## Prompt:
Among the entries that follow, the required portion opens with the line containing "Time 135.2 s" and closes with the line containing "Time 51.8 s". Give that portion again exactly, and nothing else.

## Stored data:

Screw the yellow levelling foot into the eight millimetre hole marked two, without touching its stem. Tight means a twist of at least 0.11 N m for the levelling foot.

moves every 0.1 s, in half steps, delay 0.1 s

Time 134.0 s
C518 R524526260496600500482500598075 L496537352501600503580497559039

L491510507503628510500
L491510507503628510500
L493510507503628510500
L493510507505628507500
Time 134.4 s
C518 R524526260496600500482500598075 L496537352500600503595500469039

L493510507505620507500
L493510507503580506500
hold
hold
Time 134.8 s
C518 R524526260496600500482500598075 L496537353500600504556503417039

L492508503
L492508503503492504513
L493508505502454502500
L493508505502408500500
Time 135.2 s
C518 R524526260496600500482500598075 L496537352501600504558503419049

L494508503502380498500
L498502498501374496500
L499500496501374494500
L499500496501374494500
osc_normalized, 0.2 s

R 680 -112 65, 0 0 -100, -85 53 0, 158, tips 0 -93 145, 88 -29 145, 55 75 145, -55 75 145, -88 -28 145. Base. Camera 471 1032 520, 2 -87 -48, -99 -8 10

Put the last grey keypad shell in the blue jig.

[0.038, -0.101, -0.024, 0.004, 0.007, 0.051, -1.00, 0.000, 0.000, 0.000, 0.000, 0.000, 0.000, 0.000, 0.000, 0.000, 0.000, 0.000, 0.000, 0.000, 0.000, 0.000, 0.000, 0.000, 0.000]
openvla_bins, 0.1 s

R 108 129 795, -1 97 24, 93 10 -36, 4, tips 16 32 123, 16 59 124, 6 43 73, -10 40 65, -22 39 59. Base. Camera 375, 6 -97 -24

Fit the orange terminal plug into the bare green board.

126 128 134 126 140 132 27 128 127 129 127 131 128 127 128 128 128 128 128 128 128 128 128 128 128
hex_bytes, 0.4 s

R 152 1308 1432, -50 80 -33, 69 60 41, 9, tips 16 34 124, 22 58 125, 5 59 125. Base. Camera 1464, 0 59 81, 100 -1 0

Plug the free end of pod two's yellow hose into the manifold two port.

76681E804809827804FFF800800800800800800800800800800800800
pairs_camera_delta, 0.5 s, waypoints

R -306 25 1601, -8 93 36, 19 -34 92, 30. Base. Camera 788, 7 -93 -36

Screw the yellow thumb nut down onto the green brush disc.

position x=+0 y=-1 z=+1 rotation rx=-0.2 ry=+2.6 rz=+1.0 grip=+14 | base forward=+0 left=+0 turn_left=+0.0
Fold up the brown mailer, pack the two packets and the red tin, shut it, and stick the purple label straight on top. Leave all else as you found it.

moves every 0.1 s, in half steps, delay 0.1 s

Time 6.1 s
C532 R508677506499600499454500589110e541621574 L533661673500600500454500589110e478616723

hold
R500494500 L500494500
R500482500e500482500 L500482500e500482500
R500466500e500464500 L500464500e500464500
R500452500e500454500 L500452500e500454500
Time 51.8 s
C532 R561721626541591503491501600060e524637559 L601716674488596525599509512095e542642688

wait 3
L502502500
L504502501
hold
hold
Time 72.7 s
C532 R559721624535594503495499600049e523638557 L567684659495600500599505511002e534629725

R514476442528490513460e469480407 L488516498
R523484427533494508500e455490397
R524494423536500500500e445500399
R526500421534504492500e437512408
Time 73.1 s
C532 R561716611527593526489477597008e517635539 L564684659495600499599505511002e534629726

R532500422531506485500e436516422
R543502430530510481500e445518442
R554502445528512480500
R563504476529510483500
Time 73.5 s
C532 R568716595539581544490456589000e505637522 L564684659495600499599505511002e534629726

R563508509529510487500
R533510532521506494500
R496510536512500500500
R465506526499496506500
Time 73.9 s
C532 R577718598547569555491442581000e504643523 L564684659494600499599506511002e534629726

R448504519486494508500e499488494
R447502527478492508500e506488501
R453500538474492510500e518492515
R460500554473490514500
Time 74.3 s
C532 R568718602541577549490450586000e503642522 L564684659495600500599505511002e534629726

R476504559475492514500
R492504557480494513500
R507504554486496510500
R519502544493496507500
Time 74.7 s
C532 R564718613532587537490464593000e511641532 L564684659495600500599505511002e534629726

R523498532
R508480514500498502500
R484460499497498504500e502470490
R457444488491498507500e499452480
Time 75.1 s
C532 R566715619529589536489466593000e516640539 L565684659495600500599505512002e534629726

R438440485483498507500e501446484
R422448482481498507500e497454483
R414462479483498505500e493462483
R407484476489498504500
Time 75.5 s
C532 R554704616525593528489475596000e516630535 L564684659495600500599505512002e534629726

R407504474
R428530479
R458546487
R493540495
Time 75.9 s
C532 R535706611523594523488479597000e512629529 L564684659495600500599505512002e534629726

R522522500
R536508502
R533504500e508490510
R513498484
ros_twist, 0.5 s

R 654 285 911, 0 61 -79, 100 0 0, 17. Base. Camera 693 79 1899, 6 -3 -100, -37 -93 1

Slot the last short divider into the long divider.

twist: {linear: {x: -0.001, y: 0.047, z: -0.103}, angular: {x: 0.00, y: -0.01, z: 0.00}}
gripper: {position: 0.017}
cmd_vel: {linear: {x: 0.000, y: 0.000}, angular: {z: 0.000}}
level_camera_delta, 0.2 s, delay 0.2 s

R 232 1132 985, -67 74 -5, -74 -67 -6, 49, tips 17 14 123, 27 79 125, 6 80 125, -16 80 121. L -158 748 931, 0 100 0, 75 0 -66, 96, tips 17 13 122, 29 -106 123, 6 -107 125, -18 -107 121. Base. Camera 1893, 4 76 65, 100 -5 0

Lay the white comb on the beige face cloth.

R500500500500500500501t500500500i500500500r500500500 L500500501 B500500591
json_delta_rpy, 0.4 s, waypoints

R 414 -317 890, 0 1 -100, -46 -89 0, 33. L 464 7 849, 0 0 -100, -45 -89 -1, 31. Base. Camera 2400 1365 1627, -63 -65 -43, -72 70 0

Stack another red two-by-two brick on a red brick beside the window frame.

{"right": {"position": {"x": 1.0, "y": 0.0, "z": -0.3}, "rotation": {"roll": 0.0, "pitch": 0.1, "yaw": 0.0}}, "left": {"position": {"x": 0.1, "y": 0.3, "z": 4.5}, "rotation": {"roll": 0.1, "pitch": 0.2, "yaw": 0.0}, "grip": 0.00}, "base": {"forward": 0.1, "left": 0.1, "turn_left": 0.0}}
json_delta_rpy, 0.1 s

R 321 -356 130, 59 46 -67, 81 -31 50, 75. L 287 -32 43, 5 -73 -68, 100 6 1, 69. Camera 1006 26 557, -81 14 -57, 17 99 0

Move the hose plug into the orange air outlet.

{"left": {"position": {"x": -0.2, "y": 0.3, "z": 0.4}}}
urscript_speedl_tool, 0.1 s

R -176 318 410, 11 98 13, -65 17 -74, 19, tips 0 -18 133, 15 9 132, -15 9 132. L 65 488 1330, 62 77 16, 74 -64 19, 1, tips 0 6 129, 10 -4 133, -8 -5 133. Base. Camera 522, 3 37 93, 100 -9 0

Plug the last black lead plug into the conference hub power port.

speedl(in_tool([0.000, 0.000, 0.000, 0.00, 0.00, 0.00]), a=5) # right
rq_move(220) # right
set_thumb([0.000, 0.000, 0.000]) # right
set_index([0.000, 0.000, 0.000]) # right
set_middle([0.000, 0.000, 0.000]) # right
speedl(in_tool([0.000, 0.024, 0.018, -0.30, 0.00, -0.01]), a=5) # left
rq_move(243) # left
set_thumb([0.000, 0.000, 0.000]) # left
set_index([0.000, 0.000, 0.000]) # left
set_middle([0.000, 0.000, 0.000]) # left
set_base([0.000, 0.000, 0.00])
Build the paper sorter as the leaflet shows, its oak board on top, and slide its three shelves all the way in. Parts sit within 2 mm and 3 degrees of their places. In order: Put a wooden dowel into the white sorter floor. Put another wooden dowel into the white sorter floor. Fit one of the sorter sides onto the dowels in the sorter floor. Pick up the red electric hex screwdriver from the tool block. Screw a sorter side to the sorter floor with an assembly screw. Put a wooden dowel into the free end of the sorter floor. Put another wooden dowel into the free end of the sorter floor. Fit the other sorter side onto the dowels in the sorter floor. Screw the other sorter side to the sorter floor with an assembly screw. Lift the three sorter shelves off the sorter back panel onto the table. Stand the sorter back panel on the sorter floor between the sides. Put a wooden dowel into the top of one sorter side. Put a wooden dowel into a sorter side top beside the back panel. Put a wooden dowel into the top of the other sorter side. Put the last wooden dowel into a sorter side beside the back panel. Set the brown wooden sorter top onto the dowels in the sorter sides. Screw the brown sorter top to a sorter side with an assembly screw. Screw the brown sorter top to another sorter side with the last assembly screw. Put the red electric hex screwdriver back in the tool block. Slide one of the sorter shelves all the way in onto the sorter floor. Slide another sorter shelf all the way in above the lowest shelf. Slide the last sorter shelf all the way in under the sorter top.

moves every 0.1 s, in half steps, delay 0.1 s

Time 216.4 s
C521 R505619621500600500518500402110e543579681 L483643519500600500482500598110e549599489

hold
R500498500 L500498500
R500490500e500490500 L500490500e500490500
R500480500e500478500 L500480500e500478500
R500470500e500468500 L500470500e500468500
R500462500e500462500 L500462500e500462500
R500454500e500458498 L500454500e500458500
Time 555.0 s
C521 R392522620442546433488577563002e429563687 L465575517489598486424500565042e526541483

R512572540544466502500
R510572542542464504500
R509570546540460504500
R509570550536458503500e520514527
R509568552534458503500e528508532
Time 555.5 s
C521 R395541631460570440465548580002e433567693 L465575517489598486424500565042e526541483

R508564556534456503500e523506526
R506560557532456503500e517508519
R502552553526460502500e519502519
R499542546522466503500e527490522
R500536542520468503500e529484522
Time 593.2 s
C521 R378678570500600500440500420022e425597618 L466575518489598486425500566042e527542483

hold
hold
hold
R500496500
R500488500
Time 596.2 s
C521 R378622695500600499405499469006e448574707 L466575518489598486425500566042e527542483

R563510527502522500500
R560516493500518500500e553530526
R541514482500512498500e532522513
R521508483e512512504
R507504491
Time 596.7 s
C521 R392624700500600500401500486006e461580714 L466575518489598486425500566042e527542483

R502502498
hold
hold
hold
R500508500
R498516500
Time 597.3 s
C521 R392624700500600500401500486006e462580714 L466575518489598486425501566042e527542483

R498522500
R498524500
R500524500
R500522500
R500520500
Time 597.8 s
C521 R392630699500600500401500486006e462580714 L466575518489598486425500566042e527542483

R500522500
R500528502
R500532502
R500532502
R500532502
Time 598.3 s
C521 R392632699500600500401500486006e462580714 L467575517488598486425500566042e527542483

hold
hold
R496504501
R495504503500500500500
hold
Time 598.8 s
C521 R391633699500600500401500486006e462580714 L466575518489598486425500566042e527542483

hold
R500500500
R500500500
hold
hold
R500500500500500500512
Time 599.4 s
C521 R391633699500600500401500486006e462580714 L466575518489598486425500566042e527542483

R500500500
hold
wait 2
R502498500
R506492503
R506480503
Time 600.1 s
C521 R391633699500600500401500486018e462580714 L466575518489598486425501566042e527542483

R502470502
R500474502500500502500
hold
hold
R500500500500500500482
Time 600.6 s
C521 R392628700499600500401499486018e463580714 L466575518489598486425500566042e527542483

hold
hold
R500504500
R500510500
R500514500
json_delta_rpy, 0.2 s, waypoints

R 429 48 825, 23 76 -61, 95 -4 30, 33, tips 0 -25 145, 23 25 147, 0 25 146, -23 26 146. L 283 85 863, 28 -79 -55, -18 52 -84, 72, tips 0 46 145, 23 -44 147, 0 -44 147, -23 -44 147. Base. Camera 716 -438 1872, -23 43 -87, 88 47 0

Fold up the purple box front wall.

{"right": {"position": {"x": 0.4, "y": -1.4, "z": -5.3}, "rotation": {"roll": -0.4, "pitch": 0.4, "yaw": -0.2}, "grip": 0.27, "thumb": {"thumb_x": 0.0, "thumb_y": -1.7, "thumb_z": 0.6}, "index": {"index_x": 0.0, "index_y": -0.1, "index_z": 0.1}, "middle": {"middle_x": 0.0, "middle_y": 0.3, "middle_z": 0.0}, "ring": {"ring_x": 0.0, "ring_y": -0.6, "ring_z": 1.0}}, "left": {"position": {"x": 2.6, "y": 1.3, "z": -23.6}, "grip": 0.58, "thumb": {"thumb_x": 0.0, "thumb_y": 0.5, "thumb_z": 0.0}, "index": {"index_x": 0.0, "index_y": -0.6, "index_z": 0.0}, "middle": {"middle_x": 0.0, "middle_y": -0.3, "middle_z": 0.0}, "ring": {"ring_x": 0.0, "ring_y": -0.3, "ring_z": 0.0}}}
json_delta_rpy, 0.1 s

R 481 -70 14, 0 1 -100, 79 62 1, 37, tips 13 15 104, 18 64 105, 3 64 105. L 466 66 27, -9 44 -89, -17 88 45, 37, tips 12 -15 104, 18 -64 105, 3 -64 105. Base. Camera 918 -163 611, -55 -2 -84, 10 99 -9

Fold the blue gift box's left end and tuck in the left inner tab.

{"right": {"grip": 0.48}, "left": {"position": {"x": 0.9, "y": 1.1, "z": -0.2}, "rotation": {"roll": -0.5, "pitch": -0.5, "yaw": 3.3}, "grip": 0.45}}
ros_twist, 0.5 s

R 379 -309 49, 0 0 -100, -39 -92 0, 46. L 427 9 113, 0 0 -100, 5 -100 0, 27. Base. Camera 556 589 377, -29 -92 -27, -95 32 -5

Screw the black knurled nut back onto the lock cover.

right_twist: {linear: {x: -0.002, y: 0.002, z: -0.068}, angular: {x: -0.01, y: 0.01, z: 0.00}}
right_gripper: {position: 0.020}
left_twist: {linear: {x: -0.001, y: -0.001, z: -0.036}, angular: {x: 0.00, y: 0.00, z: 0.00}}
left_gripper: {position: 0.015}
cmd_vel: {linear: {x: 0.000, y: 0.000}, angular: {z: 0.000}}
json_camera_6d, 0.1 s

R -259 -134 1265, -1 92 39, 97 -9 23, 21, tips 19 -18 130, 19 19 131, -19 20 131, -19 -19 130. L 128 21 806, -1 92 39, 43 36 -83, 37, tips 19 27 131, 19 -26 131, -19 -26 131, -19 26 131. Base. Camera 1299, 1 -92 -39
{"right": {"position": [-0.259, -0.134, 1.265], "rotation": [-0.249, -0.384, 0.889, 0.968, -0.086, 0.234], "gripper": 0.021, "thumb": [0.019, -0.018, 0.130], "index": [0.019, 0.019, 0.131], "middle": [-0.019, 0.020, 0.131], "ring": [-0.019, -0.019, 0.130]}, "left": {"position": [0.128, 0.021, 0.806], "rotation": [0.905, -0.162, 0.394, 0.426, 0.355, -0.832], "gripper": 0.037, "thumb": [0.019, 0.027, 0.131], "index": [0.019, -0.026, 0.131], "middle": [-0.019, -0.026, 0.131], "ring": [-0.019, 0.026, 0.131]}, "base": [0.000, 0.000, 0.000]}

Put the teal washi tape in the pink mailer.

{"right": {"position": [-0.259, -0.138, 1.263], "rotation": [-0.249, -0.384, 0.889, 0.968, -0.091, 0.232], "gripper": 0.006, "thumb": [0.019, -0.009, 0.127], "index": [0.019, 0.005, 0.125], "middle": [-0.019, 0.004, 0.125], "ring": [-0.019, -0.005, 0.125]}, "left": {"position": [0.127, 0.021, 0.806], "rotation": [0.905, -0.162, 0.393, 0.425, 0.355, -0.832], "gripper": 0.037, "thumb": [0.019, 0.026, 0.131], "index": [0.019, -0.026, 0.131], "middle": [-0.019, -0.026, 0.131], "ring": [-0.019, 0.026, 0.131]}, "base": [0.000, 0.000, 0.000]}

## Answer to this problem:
Time 135.2 s
C518 R524526260496600500482500598075 L496537352501600504558503419049

L494508503502380498500
L498502498501374496500
L499500496501374494500
L499500496501374494500
osc_normalized, 0.2 s

R 680 -112 65, 0 0 -100, -85 53 0, 158, tips 0 -93 145, 88 -29 145, 55 75 145, -55 75 145, -88 -28 145. Base. Camera 471 1032 520, 2 -87 -48, -99 -8 10

Put the last grey keypad shell in the blue jig.

[0.038, -0.101, -0.024, 0.004, 0.007, 0.051, -1.00, 0.000, 0.000, 0.000, 0.000, 0.000, 0.000, 0.000, 0.000, 0.000, 0.000, 0.000, 0.000, 0.000, 0.000, 0.000, 0.000, 0.000, 0.000]
openvla_bins, 0.1 s

R 108 129 795, -1 97 24, 93 10 -36, 4, tips 16 32 123, 16 59 124, 6 43 73, -10 40 65, -22 39 59. Base. Camera 375, 6 -97 -24

Fit the orange terminal plug into the bare green board.

126 128 134 126 140 132 27 128 127 129 127 131 128 127 128 128 128 128 128 128 128 128 128 128 128
hex_bytes, 0.4 s

R 152 1308 1432, -50 80 -33, 69 60 41, 9, tips 16 34 124, 22 58 125, 5 59 125. Base. Camera 1464, 0 59 81, 100 -1 0

Plug the free end of pod two's yellow hose into the manifold two port.

76681E804809827804FFF800800800800800800800800800800800800
pairs_camera_delta, 0.5 s, waypoints

R -306 25 1601, -8 93 36, 19 -34 92, 30. Base. Camera 788, 7 -93 -36

Screw the yellow thumb nut down onto the green brush disc.

position x=+0 y=-1 z=+1 rotation rx=-0.2 ry=+2.6 rz=+1.0 grip=+14 | base forward=+0 left=+0 turn_left=+0.0
Fold up the brown mailer, pack the two packets and the red tin, shut it, and stick the purple label straight on top. Leave all else as you found it.

moves every 0.1 s, in half steps, delay 0.1 s

Time 6.1 s
C532 R508677506499600499454500589110e541621574 L533661673500600500454500589110e478616723

hold
R500494500 L500494500
R500482500e500482500 L500482500e500482500
R500466500e500464500 L500464500e500464500
R500452500e500454500 L500452500e500454500
Time 51.8 s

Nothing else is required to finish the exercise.